9.4 Upon demand, each party shall receive through its respective director,
all information related to the Company that:
9.4.1 is requested, within a reasonable period of time following
such request and/or;
9.4.2 is related to information or events that, in the opinion of
the management of the Company, is material to the business of the Company
or would be deemed material to a reasonable investor. The delivery of such
information shall occur immediately upon submission of the information to
the Company or immediately upon the occurrence of the event and/or the
receipt of any data, financial information, or such information that is
requested by a party on the grounds that such information is necessary for
the completion of reports that are required by law or by contract.
10. Undertakings Relating day-to-day Management of the Company
10.1 The Company's Business, its operation and obligations under law
and/or contract shall be insured by a reputable insurance company in or outside
of Israel that in the opinion of the directors of the Company, following
consultation with insurance experts, is appropriate. Such policies shall include
coverage limits and areas of coverage for events that are normally covered by
similarly situated companies operating the similar types of business.

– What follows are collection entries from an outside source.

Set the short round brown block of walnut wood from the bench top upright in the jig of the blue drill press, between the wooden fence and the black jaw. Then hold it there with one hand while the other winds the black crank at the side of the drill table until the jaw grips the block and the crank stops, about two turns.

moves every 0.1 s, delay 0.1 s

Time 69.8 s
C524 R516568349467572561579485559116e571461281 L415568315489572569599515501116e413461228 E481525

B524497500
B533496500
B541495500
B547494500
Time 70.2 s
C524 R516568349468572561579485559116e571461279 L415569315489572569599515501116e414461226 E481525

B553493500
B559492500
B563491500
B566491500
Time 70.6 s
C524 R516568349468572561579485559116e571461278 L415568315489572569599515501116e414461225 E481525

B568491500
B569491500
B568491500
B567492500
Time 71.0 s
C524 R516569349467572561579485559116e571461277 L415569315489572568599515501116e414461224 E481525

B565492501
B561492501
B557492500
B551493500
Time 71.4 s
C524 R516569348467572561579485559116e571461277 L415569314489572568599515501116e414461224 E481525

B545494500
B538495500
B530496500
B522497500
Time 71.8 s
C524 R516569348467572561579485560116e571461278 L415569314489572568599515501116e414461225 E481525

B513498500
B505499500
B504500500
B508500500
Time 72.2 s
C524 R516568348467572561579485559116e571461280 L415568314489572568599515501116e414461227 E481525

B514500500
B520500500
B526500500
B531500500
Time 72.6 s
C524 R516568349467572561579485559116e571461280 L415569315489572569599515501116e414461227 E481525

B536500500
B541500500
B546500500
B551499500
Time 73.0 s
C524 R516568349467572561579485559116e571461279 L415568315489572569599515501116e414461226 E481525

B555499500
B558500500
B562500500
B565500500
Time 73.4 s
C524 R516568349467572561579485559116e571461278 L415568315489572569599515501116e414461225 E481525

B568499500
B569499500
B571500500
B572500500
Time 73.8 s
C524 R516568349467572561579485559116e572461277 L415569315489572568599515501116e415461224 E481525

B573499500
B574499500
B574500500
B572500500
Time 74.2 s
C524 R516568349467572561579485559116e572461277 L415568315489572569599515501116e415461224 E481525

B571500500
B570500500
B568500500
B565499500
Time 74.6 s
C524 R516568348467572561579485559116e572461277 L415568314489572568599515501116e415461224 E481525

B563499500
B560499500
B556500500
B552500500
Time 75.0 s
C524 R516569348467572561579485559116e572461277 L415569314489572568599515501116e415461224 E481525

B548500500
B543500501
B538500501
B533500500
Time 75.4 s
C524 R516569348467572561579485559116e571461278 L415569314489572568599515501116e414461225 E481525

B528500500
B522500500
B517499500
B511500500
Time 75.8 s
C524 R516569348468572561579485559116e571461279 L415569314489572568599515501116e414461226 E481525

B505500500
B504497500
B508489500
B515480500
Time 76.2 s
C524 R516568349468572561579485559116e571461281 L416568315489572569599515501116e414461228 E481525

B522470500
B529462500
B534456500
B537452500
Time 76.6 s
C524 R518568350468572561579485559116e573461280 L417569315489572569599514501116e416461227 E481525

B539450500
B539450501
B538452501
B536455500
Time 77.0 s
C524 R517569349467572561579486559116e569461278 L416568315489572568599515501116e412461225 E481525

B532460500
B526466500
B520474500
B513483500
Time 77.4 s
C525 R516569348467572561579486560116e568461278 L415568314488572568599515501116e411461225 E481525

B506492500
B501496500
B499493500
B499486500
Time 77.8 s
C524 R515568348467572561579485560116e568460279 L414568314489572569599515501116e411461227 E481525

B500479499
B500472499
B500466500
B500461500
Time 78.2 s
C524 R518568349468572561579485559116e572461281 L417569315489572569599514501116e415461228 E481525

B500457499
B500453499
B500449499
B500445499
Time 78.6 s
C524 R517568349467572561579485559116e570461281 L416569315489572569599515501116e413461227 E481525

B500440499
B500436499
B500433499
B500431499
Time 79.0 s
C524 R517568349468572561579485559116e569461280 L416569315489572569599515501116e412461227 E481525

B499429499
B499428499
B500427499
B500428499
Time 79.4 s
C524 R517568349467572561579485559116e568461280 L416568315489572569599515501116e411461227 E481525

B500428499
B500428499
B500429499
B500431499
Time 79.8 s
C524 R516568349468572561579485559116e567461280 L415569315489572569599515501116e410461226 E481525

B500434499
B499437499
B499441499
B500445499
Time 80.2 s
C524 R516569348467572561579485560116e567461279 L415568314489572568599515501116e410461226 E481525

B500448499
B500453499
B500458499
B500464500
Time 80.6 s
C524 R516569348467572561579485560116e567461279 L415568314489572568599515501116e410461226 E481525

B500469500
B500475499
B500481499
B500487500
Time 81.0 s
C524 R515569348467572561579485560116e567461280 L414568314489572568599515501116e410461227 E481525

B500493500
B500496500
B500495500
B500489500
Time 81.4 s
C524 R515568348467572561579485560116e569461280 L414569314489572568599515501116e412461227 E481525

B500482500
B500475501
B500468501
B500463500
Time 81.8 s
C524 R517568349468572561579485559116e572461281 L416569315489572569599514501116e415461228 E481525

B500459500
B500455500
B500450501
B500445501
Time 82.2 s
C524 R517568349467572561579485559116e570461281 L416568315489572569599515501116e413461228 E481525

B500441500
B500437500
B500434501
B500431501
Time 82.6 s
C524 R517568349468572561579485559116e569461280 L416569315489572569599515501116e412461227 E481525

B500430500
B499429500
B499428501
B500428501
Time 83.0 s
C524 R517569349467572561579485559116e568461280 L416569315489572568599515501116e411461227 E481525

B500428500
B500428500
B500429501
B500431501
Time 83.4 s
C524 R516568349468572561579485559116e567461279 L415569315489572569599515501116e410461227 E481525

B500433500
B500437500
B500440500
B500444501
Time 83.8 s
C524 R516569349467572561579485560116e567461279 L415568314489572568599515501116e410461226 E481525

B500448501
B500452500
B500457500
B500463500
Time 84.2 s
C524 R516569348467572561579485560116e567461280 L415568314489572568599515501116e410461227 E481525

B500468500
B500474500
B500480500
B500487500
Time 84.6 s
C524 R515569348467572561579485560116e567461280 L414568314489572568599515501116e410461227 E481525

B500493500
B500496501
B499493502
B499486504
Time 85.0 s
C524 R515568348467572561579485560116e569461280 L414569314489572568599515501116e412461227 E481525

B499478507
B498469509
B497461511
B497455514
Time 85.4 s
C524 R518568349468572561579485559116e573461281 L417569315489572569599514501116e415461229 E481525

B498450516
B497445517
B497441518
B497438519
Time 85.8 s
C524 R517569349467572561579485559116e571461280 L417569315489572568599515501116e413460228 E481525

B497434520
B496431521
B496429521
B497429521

10.2 The Company's auditors shall be appointed taking into account the
Company's accounting needs. The auditor shall be selected from one of the
largest accounting firms in Israel that is affiliated with an international
office.
10.3 The Company's books and records and bookkeeping shall be managed and
recorded in such manner as shall befit the Company and comply with applicable
law and, if requested by either of the parties, the Company shall conduct its
books in accordance with securities regulations (Preparation of Annual Financial
Statements 5743, 1993); securities regulations (Preparation of Immediate and
Quarterly Financial Reports, 5730 - 1970) and Option No. 39 of the Israel
Accounting Association.
10.4 No changes outside of the ordinary course of business may be made to
the guarantees and securities of the Company.
11. Tag Along Rights
Until such time as the Company's securities have not been issued to the
public (IPO), the following provisions shall apply:
11.1 In the event that a shareholder of the Company (hereinafter, the
"Seller") desires to sell his shares to a bona-fide third party buyer (the
"Buyer"), the other shareholders (hereinafter, the "Participant (s)") shall be
entitled to condition such sale upon the Buyer's agreement to purchase from each
Participant its pro-rata holdings and in proportion to the number of shares
being sold by the Seller. (hereinafter, the "Tag Along Rights").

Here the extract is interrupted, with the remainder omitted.